Ottawa will issue an announcement on Afghan interpreters
The federal government is expected to respond to growing calls this morning to bring Afghan interpreters and their families to Canada.
The government is under pressure to help interpreters and other contractors who worked for the Canadian Armed Forces during the Afghanistan War. They are now facing retaliation and may even die due to the resurrection of the Taliban.
Earlier this month, Immigration Minister Marco Mendicino stated that his department is working with the Department of Global Affairs and the Canadian Ministry of Defense to finalize “an action plan for Afghan interpreters and local staff. And his family create a corridor”.
He, Secretary of Defense Harjit Sajjan and Secretary of Foreign Affairs Marc Garneau are scheduled to announce the news at 11 am Eastern Time.
During the war, Afghan interpreters worked with the Canadian military to connect them with local leaders, translate dialogues and help build local trust. Regarded as traitors by some in their country, The translator said that they live in an environment where they are afraid of being attacked or killed. Some people received threatening calls and letters promising that their family members would die and disfigured.
2009, Canada Provided asylum for approximately 800 interpreters Worried about their lives in Afghanistan, but the plan has strict standards, which means that two-thirds of Afghans who apply for asylum are turned away, according to data compiled by the Canadian Press.

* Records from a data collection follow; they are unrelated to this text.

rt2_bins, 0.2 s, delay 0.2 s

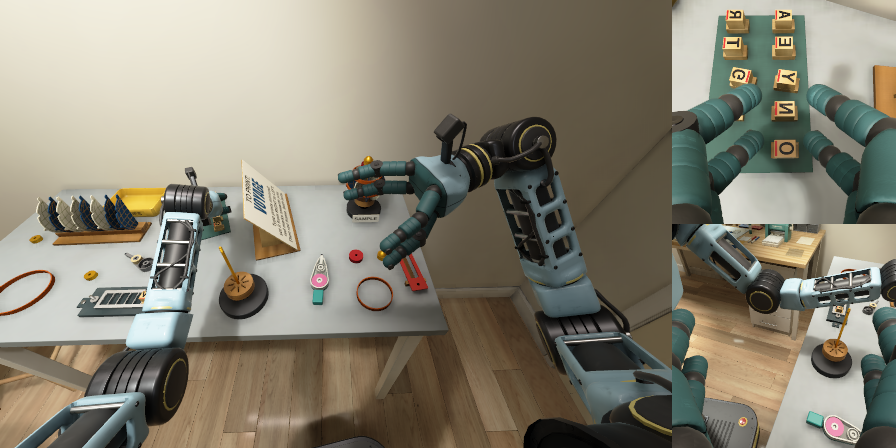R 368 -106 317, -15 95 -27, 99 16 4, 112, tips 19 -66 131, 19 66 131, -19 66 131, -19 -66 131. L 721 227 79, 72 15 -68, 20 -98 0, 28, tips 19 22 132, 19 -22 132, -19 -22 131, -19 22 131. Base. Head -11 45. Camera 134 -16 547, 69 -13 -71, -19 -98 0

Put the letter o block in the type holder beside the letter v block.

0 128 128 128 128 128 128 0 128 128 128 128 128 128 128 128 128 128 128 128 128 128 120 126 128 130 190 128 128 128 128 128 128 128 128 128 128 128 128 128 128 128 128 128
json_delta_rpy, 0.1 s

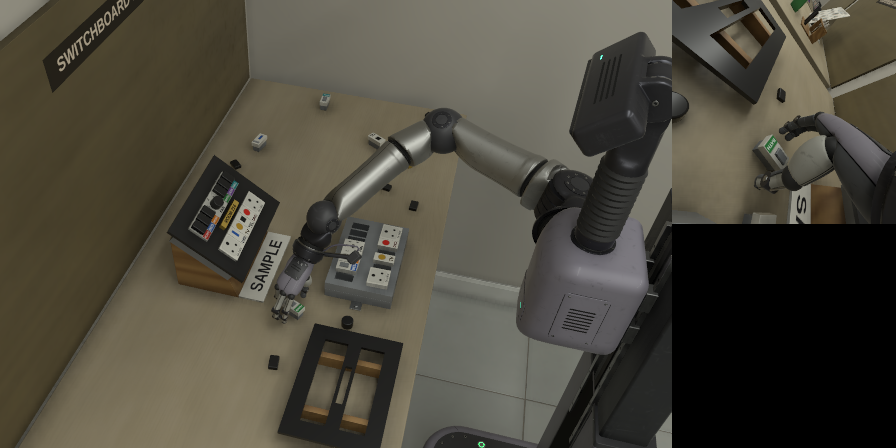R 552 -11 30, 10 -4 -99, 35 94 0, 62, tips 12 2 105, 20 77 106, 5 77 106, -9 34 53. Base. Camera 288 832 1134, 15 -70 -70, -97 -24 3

To qualify for the old program, these consultants must prove that they worked for the Canadian military, diplomats, or contractors for 12 consecutive months between October 2007 and July 2011.

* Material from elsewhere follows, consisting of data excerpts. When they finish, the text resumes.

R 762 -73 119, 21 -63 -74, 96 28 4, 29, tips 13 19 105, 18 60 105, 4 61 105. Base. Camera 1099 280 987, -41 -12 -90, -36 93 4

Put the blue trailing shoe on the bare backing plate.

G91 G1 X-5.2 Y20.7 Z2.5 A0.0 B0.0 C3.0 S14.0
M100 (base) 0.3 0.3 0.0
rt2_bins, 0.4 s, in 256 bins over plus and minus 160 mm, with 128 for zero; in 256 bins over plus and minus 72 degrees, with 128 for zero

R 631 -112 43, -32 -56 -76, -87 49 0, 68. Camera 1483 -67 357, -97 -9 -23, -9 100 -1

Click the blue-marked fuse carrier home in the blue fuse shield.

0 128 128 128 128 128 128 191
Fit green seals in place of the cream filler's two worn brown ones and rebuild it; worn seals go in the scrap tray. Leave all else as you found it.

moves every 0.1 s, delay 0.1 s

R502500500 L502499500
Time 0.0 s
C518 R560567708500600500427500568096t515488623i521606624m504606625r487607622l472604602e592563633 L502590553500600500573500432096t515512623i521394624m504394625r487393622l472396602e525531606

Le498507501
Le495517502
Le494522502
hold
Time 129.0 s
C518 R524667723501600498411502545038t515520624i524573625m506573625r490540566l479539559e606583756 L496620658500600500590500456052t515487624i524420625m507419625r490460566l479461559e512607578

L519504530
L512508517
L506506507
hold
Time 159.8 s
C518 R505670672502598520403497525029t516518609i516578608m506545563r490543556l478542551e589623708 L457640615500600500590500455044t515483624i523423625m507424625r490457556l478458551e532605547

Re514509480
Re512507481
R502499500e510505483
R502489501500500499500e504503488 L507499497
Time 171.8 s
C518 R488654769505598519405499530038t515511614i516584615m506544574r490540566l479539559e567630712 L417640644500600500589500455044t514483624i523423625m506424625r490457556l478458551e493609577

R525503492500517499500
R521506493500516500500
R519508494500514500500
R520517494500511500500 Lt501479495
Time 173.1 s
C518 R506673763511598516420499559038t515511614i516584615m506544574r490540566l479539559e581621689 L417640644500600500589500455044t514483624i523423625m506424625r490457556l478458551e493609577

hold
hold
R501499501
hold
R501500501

This excludes many interpreters. Canada first deployed special forces to Afghanistan in the fall of 2001, then deployed a battle group in 2002, then performed missions in Kabul, and then returned to Kandahar in 2006.

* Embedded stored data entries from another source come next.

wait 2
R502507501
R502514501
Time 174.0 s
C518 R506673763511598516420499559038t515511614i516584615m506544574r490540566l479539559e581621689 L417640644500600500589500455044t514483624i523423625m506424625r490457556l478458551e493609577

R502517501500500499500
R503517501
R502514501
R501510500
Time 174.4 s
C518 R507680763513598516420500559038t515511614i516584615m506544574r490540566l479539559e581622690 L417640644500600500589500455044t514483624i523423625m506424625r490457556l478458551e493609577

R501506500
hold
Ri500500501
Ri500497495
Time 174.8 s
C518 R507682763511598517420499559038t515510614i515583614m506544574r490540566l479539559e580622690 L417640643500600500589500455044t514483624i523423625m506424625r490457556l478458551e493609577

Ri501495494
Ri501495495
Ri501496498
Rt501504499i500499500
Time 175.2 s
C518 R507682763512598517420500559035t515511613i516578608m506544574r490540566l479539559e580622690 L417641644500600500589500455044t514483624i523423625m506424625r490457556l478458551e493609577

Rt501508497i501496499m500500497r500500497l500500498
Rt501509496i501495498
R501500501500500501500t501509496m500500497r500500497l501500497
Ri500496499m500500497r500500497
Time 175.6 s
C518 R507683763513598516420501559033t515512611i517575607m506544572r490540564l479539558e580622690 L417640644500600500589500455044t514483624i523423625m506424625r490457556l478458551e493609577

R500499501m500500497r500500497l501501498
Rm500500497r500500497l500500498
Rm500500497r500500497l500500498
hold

Opposition party urges swift action
Federal New Democratic Party defense critic Randall Garrison worked for Amnesty International in Afghanistan before becoming a politician, and he has been urging the government to act quickly.
He told CBC: “If you monitor the situation, it will eventually lead to the death of the interpreter and their families, not safety.” current Earlier this month.
The Conservative Party also supports calls for the government to repatriate vulnerable groups.
“These brave Afghans risk their lives to help our military heroes,” Conservative Party leader Irene O’Toole said in a statement. “We abandoned them when they needed it. This is obviously non-Canadian and wrong.”
Canada’s military intervention in Afghanistan officially ended in 2014.